Mechanisms of mineralocorticoid receptor-mediated cardiac fibrosis and vascular inflammation.

PURPOSE OF REVIEW

This review addresses the growing area of cardiovascular mineralocorticoid responses and highlights recent work investigating the underlying mechanisms that regulate mineralocorticoid receptor activation and translate mineralocorticoid receptor signaling into cardiac inflammation and fibrosis.

RECENT FINDINGS

Mineralocorticoid receptor activation has been shown to regulate numerous pathways, including the plasminogen activation system and angiotensin II signaling pathways, which encompass both genomic and nongenomic responses.

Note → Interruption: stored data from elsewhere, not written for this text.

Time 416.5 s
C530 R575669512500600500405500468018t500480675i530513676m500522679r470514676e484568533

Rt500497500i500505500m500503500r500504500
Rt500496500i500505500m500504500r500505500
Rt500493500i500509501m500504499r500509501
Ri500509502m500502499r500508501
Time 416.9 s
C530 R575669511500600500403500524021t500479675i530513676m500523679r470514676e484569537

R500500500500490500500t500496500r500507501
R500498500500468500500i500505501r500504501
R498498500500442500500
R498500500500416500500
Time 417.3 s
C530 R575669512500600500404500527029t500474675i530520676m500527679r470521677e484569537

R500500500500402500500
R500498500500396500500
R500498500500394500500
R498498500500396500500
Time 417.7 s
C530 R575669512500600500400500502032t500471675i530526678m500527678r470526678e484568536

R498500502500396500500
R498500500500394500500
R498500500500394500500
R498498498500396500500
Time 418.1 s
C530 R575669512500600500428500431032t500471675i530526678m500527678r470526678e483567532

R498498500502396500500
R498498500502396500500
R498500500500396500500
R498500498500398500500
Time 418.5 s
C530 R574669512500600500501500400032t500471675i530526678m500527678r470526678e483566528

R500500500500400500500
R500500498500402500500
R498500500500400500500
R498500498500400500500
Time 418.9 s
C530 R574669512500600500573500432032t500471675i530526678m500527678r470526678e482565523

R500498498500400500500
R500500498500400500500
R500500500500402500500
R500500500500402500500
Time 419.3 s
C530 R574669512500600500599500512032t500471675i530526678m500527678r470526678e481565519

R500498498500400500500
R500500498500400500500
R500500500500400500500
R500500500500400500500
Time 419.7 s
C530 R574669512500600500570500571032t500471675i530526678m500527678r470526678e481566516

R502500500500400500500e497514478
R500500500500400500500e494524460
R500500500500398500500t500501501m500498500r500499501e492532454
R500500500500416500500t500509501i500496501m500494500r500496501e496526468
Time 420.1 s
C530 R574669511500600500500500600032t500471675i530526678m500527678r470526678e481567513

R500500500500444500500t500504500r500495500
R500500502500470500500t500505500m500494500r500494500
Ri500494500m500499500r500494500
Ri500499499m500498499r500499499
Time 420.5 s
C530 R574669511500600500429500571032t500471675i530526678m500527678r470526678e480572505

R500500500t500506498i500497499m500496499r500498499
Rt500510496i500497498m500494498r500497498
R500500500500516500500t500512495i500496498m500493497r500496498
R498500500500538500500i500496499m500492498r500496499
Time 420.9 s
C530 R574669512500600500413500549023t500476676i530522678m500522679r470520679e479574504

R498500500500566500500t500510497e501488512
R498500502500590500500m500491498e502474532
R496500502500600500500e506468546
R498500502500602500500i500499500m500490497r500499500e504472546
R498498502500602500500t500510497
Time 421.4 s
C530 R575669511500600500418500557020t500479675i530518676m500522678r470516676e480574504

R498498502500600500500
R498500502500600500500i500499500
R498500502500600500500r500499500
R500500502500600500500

Mineralocorticoid receptor activation has been demonstrated to result in increased tissue oxidative stress and vascular inflammation, while recent studies provide evidence for changes in tissue oxidative stress, in turn regulating mineralocorticoid receptor activation by alternate ligands. These studies suggest possible mechanisms for the protection afforded by mineralocorticoid receptor blockade in the RALES and EPHESUS trials where plasma aldosterone levels were low or normal.

SUMMARY

Experimental models of cardiac fibrosis and clinical observations have established mineralocorticoid receptor activation as a key player in the initiation and progression of cardiovascular disease. Studies over the last 12 months address the mechanisms underlying mineralocorticoid receptor-mediated vascular inflammation and cardiac fibrosis and focus on oxidative stress, inflammation and early tissue remodeling, and describe an increasing range of tissue signaling pathways and novel mechanisms of mineralocorticoid receptor activation that contribute to the pathology of cardiac fibrosis.